Get up to 80 % extra points for free! More info:

Lesson 4 - Working with XML files in PHP

In the previous lesson, Working with CSV files in PHP , we learnt to work with files using resources, about CSV files, and we used our knowledge in a practical example.

In this lesson, we will take a look at working with another file format that we mentioned in the introductory lesson of this course - XML. Here are two ways to access XML files:

  • SAX method (S imple A PI for X ML) - classes XMLWriter and XMLReader and
  • SimpleXML class.

Unlike the previous lessons, in which we only worked with functions, we will now move to object-oriented programming.
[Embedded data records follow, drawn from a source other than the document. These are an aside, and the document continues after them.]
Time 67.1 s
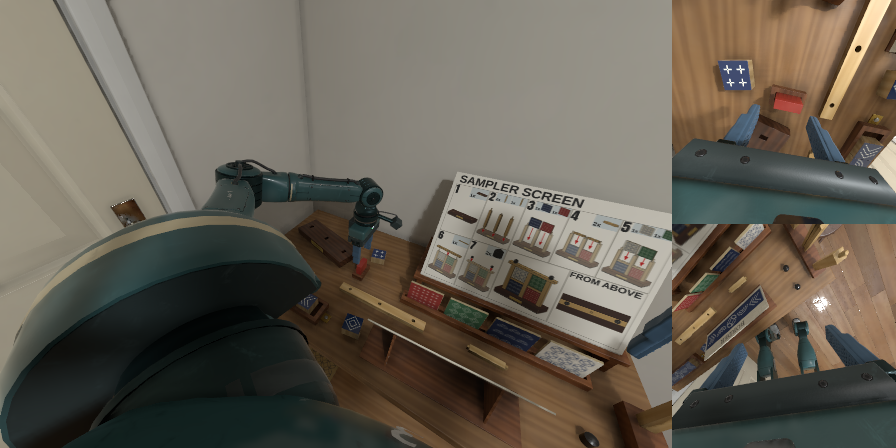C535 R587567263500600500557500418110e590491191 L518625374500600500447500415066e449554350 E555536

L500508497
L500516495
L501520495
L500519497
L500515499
XML generation by SAX method - XMLWriter

We are getting inspiration from the article Introduction to XML and writing by SAX in the C# course and we will write a similar script in PHP. We will also use the same input data:

$users = new Users();
$users->Add(new User("Paul Goodman", 22, new OurDate(2000, 3, 21)));
$users->Add(new User("John Newlands", 31, new OurDate(2012, 10, 30)));
$users->Add(new User("Thomas Heart", 16, new OurDate(2011, 1, 12)));

XMLWriter class to generate XML using the SAX method:

$out = new XMLWriter();
$out->openMemory();
$out->startDocument('1.0', 'UTF-8');
$out->setIndent(TRUE);

$users->exportXML($out);

$out->endDocument();
echo $out->outputMemory(TRUE);

The most interesting method is probably exportXML() of the $users object. Other commands only set output parameters (XML version and encoding, indentation, etc.).

The Users class has two methods:

  • first to add another user and
  • the second to export the resulting XML:
class Users{
  private $list = array();

  public function Add($user) {
    $this->list[] = $user;
  }

  public function exportXML($out) {
    $out->startElement('users');
    foreach($this->list as $user) {
      $user->exportXML($out);
    }
    $out->endElement();
  }
}

The User class contains 3 attributes, but it's no problem to add more as needed:

class User {
  private $name;
  private $age;
  private $registration_date;

  public function __construct($name, $age, $registration_date) {
    $this->name= $name;
    $this->age = $age;
    $this->registration_date = $registration_date;
  }

  public function exportXML($out) {
    $out->startElement('user');
    $out->writeAttribute('age', $this->age);
    $out->writeElement('name', $this->name);
    $this->registration_date->exportXML($out);
    $out->endElement();
  }
}

We can see that the variable for the $name is added as an element, but $age only as an attribute. In reality, it would be more advantageous to use the year of birth instead of age, but I wanted the data structure to be similar to the referenced article.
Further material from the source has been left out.